Tudo isso para demonstrar como, há vulnerabilidade em diferentes níveis e grupos, com necessidades mais básicas ainda não atendidas, que abrem lacunas para discursos persuasivos, com soluções fáceis para problemas difíceis. No filme, é possível observar como são justamente os alunos sem estrutura familiar e segurança emocional que se envolveram profundamente com o movimento.


Ficando evidente a diferença entre os que diante de acontecimentos mais sérios foram percebendo a gravidade do movimento e entendendo seus perigos, e os que estavam completamente cegos e entregues, a ponto de não aceitarem o fim do grupo, independentemente das consequências.


Contexto que podemos relacionar com as recentes polarizações, em que o apoio e crença a uma ideologia é levada ao extremo, sem possibilidade de críticas ou diálogo com o diferente.



Como não fazer parte


É difícil se tornar imune a discursos persuasivos e massivos, eles estão em toda parte e em diversos segmentos: publicidade, mídia informativa, política, religião, entre tantos outros. E, não podem ser excluídos ou rejeitados, afinal também possuem sua função, podendo contribuir para a transmissão de mensagens positivas, informações relevantes e mobilizações a favor de necessidades reais da população.


Portanto, o que entendemos como necessário é orientar e preparar a população, para o poder que esses discursos têm, tornando-a mais atenta e crítica, para formular suas próprias interpretações e mensurar o que faz mais sentido para si.


Tornando nossa sociedade capaz de avaliar o que corresponde com seus valores, atende suas necessidades e é coerente de acordo com seu próprio ponto de vista e realidade.


Nossa contribuição está em alertar e demonstrar de forma acessível, como esses sistemas persuasivos funcionam, e nesse caso recomendamos muito o filme A Onda. De forma extremamente clara e didática ele explica como a manipulação acontece e principalmente, seus perigos e consequências.


Também contribuímos levando educação política para jovens em escolas, na esperança de formarmos cidadãos mais autônomos e conscientes, sobre seus direitos e deveres na construção de uma sociedade democraticamente forte e autônoma.


 

Sobre as referências do filme:


Filme inspirado no livro The Wave, de Todd Strasser, lançado em 1981. Obra, que por sua vez, é baseada numa história real, em que um professor nos EUA realizou esse mesmo experimento com sua turma. Contudo, naquela ocasião, o professor teve de pausar a experiência no terceiro dia.
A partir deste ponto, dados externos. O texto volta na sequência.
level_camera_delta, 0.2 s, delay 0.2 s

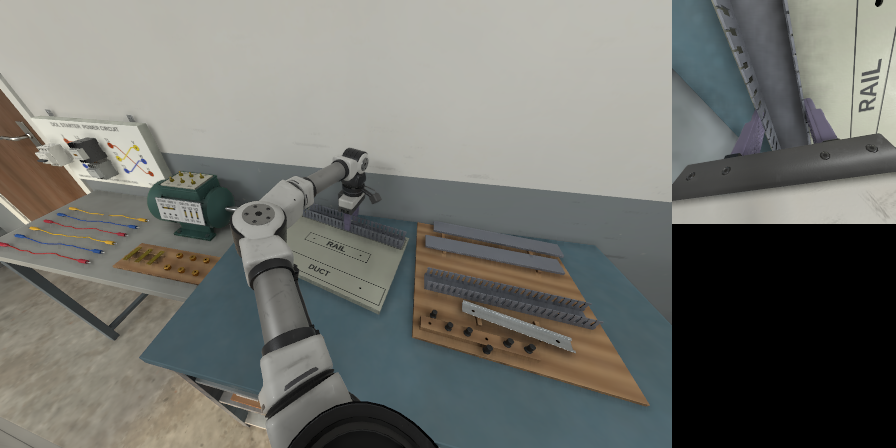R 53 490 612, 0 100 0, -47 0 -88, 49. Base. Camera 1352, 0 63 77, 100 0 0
Há um curta-metragem, de 1981, que retrata esse experimento, chamado também de A Onda, que encontramos no Youtube.

Desdobramentos recentes:

Em 2019, a Netflix lançou a série: Nós somos a onda — inspirado no mesmo livro de Todd Strasser, mas trazendo uma nova perspectiva.

Nesse enredo, os jovens são ativistas e militantes, que gravam suas ações de protesto e disponibilizam o conteúdo na internet, conquistando cada vez mais apoiadores.

Acontece que mesmo movidos por boas razões, sua forma de organização, seus discursos em prol do movimento e os tipos de protestos realizados eram bastante extremistas e violentos, numa busca de eliminar aquilo que não concordavam. Bastante interessante para refletir sobre como mesmo em prol de uma boa causa, uma estrutura autocrática pode se reproduzir e ser danosa.